Construcción y demolición de un Estado

Fernando Ónega
Fernando Ónega DESDE LA CORTE

OPINIÓN

14 sep 2012 . Actualizado a las 07:00 h.

Tal como estamos, lo peor que le puede ocurrir a la nación española es esto: que se despedace. Y, una vez escuchado al señor Artur Mas ayer en Madrid, parece el destino marcado por los nacionalistas catalanes. No parece; es. El presidente de la Generalitat no ha usado palabras que alienten el reencuentro. De acuerdo con la terminología tópica que habla de puentes entre dos pueblos, dio la impresión de que está metido en la tarea de demoler los pocos que quedan. Invocó el cansancio mutuo, supone que la mayoría de los catalanes quieren romper con España, y se le nota que quiere ser el conductor de la transición hacia la soberanía plena. Así me imagino que deben ser las primeras conversaciones entre los matrimonios que se rompen.

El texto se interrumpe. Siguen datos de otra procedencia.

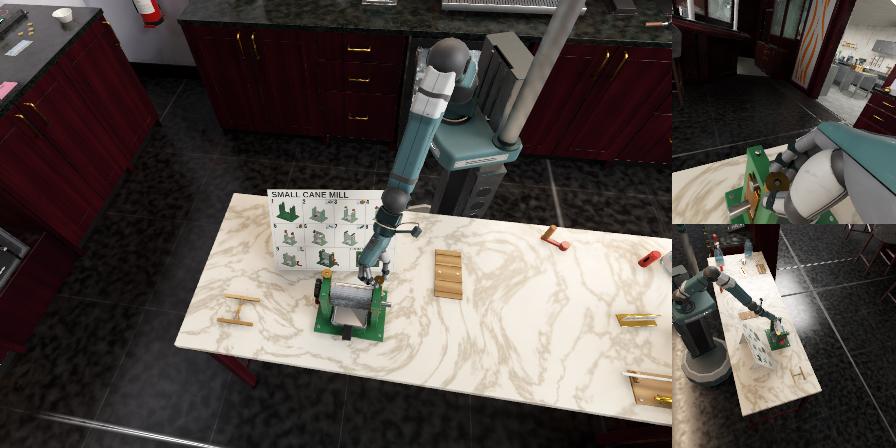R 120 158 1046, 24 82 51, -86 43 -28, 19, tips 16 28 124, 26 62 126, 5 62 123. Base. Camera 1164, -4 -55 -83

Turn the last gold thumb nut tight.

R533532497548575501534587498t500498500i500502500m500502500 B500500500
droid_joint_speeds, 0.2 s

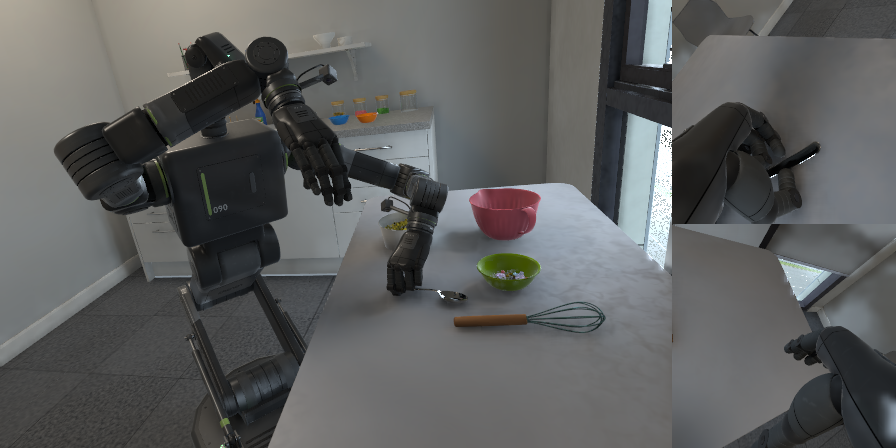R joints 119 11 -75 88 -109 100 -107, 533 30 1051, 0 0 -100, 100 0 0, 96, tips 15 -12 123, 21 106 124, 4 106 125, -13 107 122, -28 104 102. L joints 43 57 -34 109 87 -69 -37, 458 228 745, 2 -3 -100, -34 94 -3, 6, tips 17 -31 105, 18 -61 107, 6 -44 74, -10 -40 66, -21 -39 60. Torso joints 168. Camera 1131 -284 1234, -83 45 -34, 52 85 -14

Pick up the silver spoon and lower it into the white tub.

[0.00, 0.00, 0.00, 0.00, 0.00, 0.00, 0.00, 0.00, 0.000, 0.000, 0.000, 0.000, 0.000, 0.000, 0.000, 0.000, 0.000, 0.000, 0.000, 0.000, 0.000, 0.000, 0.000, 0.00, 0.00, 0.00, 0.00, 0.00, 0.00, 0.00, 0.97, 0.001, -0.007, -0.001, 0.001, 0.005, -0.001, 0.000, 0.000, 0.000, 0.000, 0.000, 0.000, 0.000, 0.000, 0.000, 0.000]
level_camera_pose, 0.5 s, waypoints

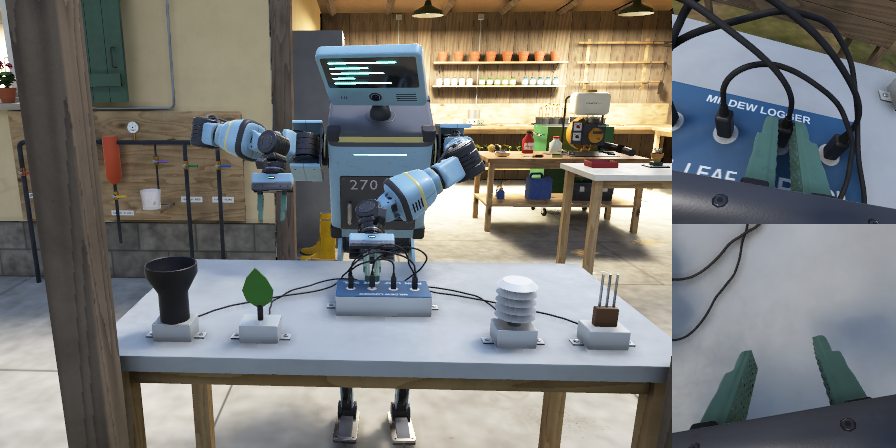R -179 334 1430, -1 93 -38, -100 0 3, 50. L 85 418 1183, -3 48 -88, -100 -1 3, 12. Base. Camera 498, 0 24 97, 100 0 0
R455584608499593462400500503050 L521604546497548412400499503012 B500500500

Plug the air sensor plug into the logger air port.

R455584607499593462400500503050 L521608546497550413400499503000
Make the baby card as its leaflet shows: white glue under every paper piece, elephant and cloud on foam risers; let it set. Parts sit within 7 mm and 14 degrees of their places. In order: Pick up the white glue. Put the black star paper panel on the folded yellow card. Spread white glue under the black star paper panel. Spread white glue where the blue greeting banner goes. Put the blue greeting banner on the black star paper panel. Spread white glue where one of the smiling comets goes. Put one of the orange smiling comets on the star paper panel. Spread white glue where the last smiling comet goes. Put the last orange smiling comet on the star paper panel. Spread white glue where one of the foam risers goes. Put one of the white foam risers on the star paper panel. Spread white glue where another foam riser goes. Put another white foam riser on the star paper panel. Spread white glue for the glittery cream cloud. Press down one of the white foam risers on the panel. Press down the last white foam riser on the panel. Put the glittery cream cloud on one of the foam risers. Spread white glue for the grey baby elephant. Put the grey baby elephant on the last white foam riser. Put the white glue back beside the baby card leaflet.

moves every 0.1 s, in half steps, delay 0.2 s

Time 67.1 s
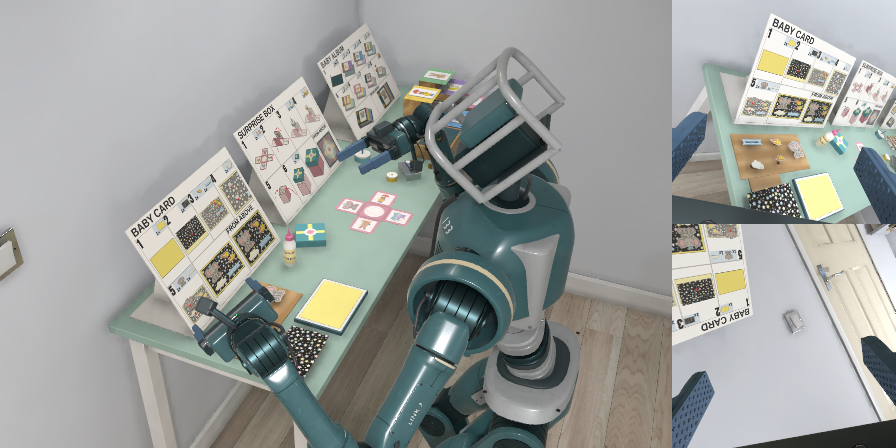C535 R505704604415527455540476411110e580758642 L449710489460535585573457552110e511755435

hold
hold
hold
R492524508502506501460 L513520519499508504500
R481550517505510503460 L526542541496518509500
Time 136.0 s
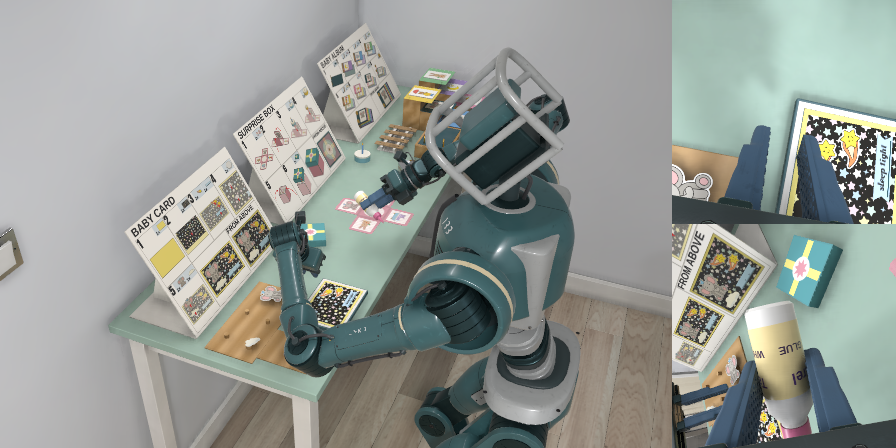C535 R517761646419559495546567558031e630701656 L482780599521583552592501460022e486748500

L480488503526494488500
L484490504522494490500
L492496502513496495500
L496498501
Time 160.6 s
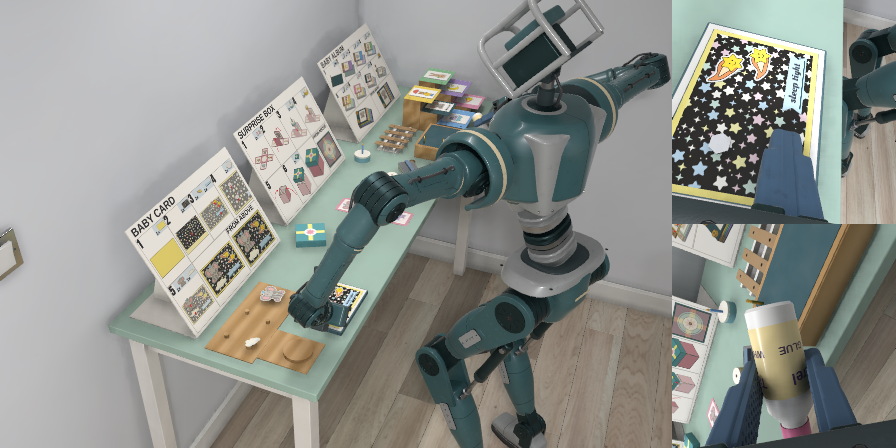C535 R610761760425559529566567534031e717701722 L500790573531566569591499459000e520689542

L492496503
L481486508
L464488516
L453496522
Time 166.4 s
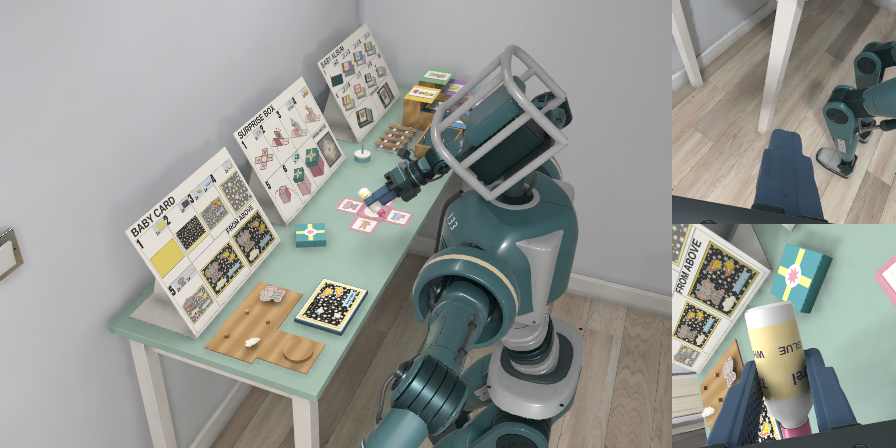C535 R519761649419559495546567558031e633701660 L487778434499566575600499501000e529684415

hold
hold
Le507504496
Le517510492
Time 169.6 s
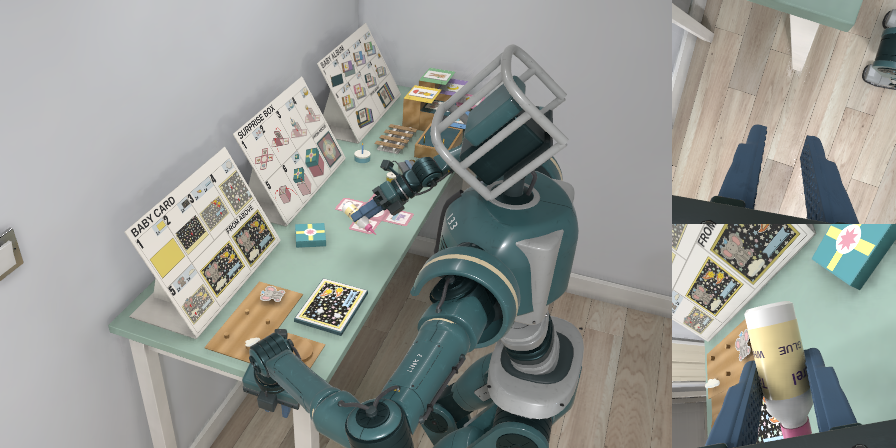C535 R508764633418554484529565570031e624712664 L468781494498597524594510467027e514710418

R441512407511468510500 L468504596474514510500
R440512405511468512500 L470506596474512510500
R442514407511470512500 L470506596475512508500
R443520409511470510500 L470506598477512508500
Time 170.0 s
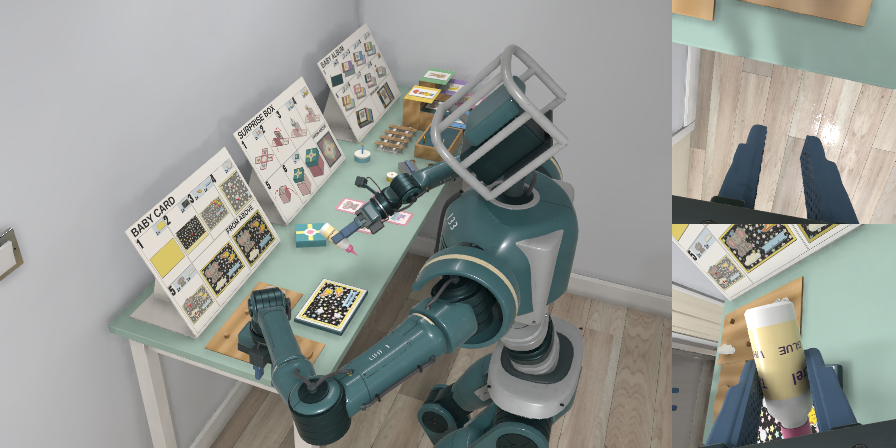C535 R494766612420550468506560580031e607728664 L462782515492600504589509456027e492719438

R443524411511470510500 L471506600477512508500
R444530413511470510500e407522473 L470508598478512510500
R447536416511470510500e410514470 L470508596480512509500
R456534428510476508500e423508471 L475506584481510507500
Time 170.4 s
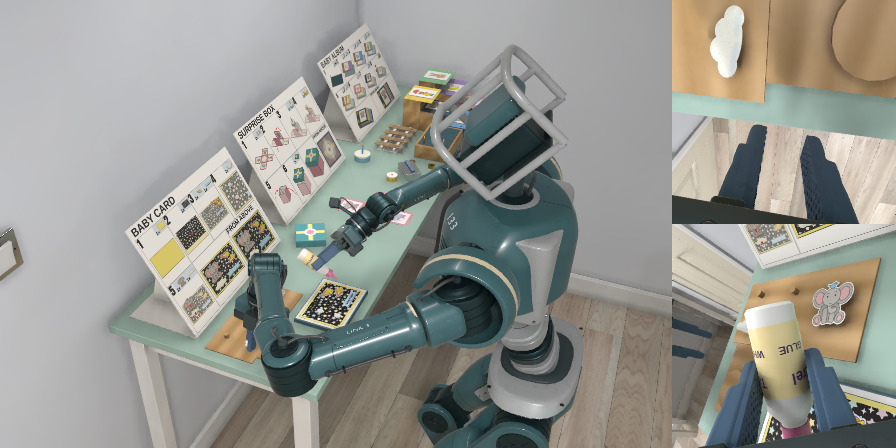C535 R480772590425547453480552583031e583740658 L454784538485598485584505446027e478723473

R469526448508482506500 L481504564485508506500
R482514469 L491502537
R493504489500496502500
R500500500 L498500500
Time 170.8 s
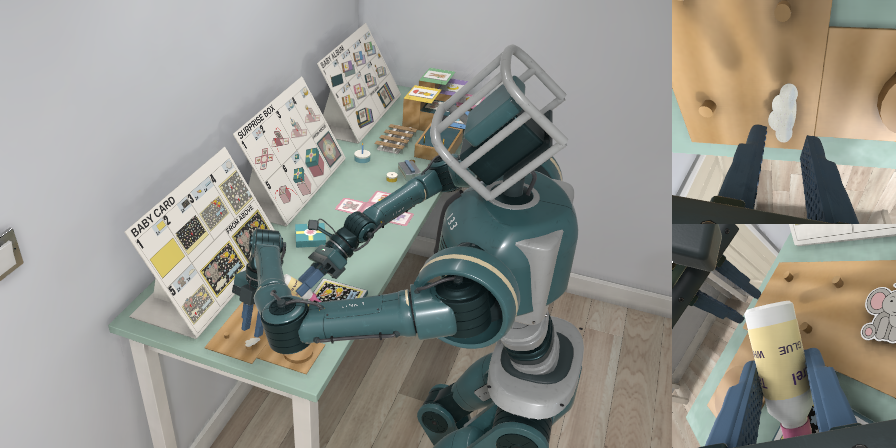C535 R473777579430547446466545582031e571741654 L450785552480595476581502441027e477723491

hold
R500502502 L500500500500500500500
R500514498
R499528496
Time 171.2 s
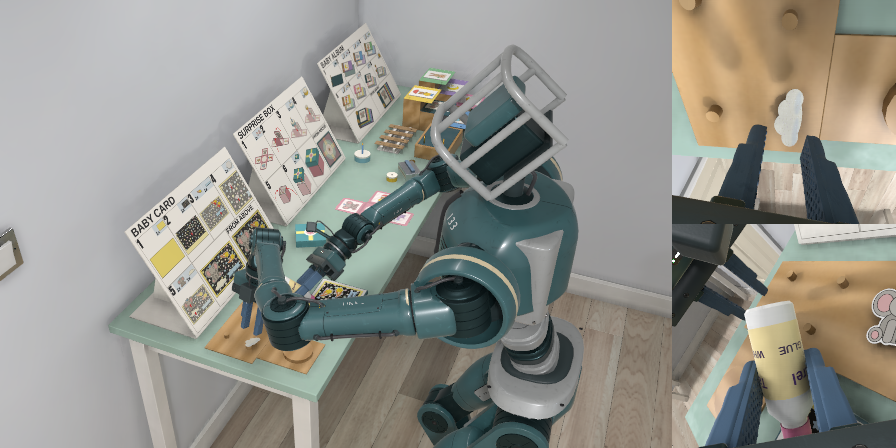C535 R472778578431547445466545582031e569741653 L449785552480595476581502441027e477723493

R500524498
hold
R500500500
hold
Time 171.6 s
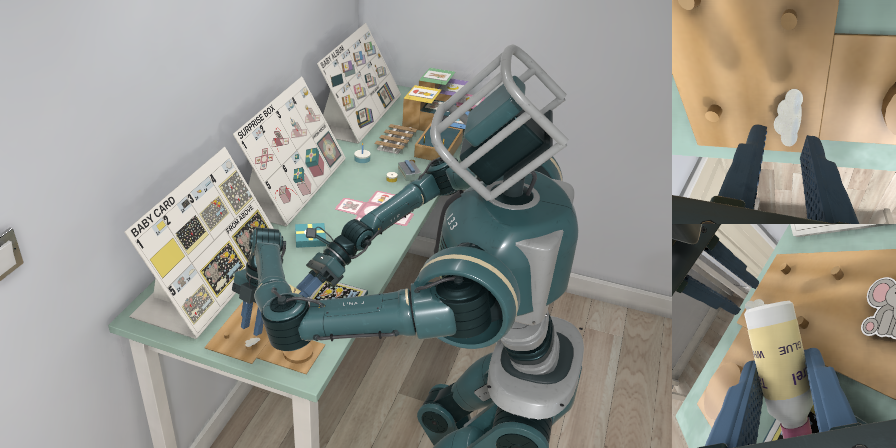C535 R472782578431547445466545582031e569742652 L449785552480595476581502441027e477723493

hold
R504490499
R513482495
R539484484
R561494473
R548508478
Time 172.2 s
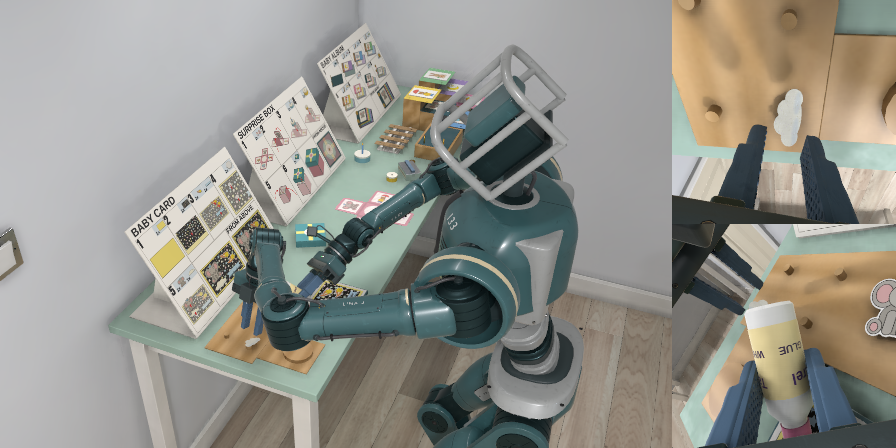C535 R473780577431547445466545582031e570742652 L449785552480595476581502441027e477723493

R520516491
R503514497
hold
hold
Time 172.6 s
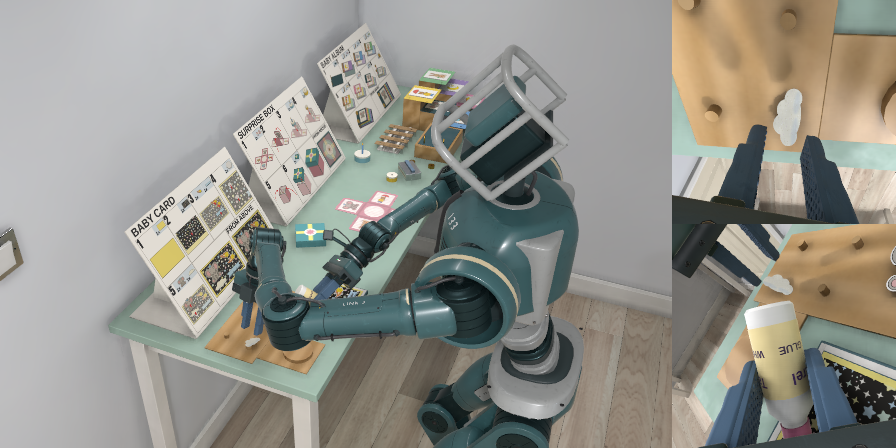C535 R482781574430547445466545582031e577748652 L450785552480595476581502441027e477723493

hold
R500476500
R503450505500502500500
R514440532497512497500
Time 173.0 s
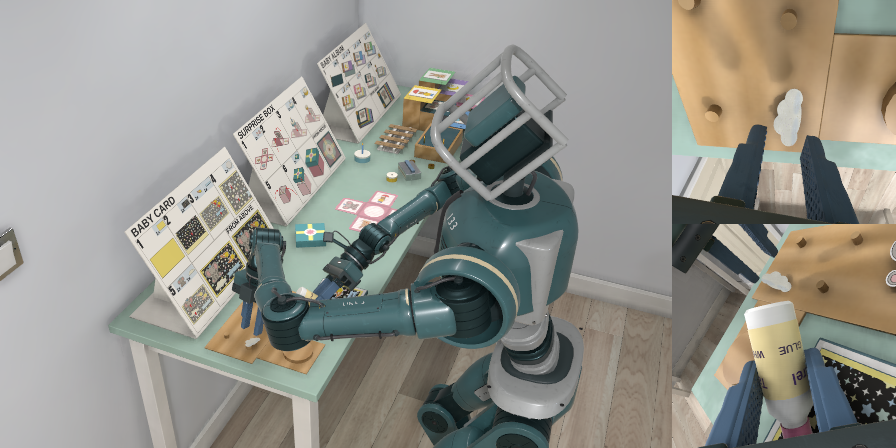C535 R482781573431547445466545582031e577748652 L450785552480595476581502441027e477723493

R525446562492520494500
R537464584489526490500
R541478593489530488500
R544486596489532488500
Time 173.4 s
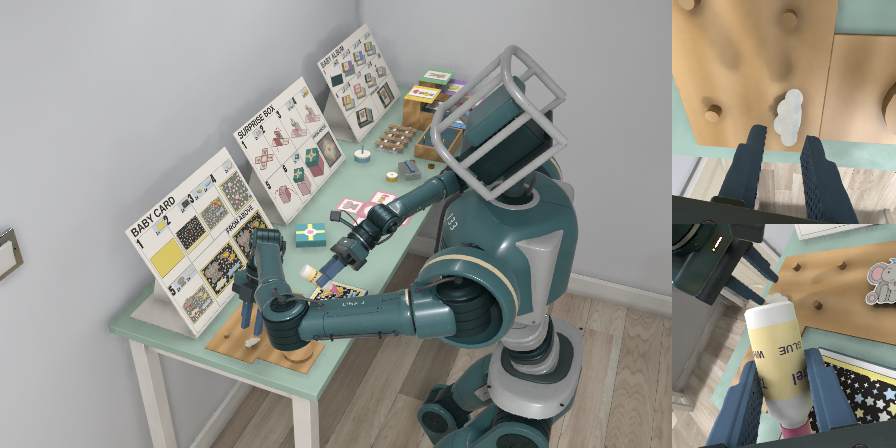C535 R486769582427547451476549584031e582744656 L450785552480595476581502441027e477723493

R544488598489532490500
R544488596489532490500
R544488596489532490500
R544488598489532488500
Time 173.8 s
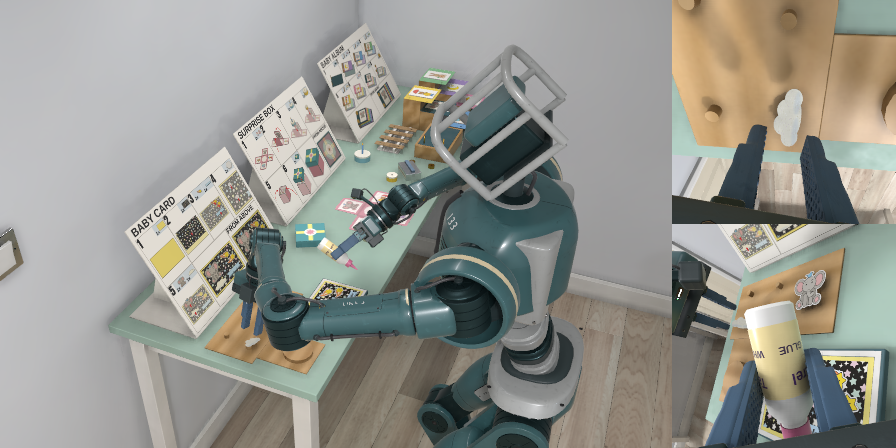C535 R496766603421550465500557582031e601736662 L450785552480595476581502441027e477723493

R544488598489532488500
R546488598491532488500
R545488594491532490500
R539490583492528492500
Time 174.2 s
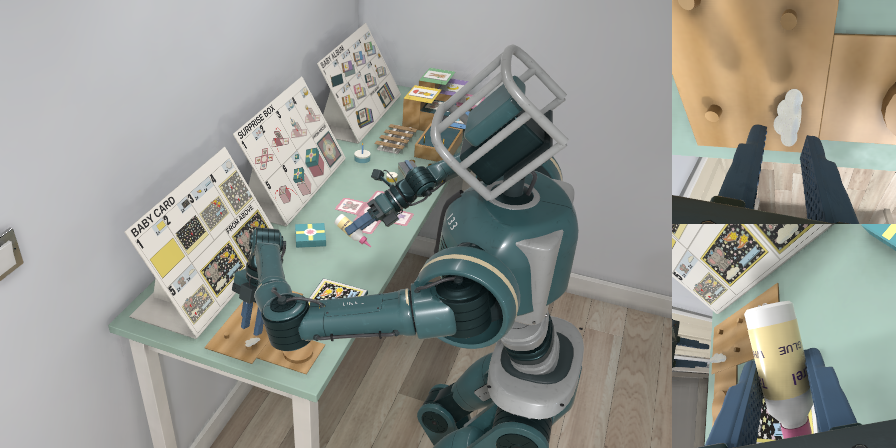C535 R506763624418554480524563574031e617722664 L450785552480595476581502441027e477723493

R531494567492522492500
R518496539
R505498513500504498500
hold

Debo decir que el señor Mas no ha engañado a nadie. Nunca. Su referencia a la transición nacional, que ahora sorprende a tantos, está en sus primeros mensajes como presidente. Su labor de gobierno se caracteriza por fuertes recortes en el gasto público, pero sin tocar ni un céntimo de todo aquello que tiene que ver con su objetivo soberanista: ni subvenciones, ni inmersión lingüística, ni en alguna de las embajadas que la Generalitat tiene fuera de su territorio. Y su penúltima meta, que era alcanzar un concierto económico como el vasco y el navarro, ya no cuenta, porque ha descubierto su auténtica faz, que es la soberanía fiscal. Si no sale, para llenarse de razones contra el tan invocado maltrato de España a Cataluña. Y si sale, para sentar las bases del nuevo Estado, que él está llamado a presidir. Me gustaría, por cierto, ver su gesto cuando escuchó que en la gran manifestación del martes se coreaba «Catalunya independent; Artur Mas president».

Estamos asistiendo, por tanto, al apasionante espectáculo de ver cómo se construye un Estado y cómo se prepara la destrucción de otro que ha resistido siglos de asedios, guerras, dictaduras, momentos felices, intentos de ruptura, negocios compartidos y aventuras conjuntas. No dudo que para multitud de catalanes (más de los que se manifestaron en la Diada) es un trance emocionante. Me inquieta que todos los demás no tengan ningún cauce para expresar su deseo de seguir en España. No tienen quién recoja su voz, ni quién los represente, ni quién acoja sus razones, ni disponen de una plataforma que los aglutine. Están condenados a ser una minoría silenciosa, amorfa y posiblemente asustada ante el clima que los rodea. Y me intriga el silencio de los inversores, de las grandes empresas, del propio F.?C. Barcelona, llamado a jugar grandes partidos contra el Gimnástic de Tarragona. Pero la consigna del Gobierno central es que enfriemos el desafío. Correcto, lo enfriamos. Ya ponen otros el calor.